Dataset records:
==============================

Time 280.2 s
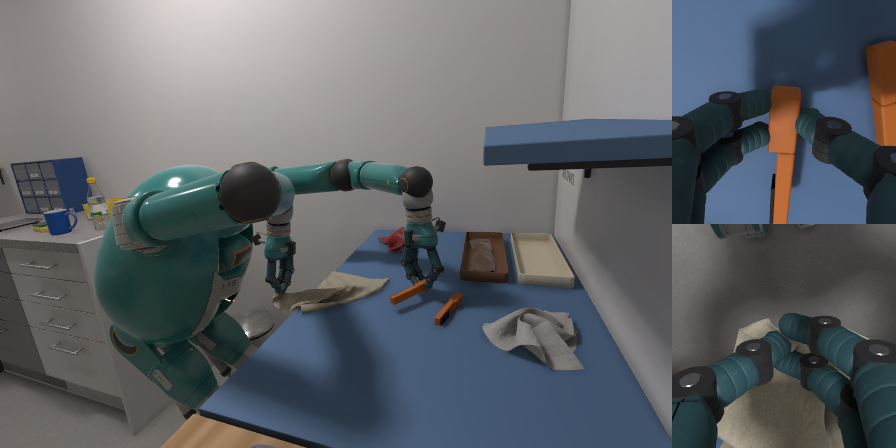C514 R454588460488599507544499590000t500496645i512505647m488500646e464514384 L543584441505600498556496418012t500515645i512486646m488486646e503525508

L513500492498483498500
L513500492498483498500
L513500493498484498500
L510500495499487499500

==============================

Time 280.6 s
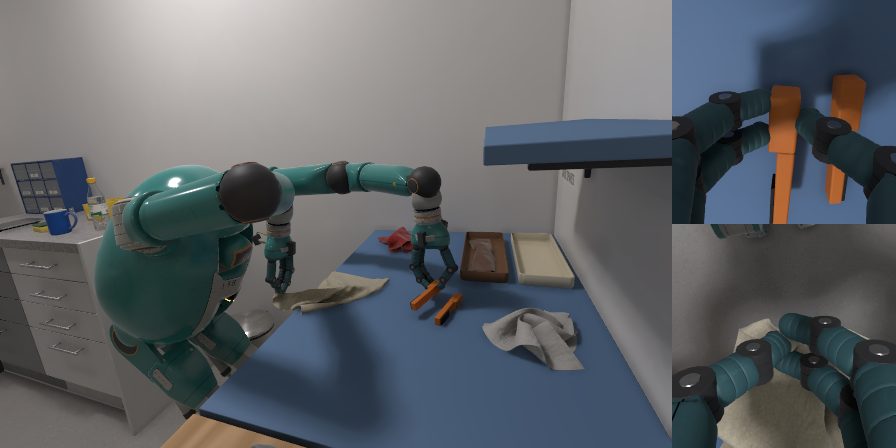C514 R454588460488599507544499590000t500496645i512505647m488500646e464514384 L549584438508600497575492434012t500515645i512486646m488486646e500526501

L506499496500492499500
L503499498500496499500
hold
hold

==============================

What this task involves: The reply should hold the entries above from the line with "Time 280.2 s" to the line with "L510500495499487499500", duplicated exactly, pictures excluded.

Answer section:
Time 280.2 s
C514 R454588460488599507544499590000t500496645i512505647m488500646e464514384 L543584441505600498556496418012t500515645i512486646m488486646e503525508

L513500492498483498500
L513500492498483498500
L513500493498484498500
L510500495499487499500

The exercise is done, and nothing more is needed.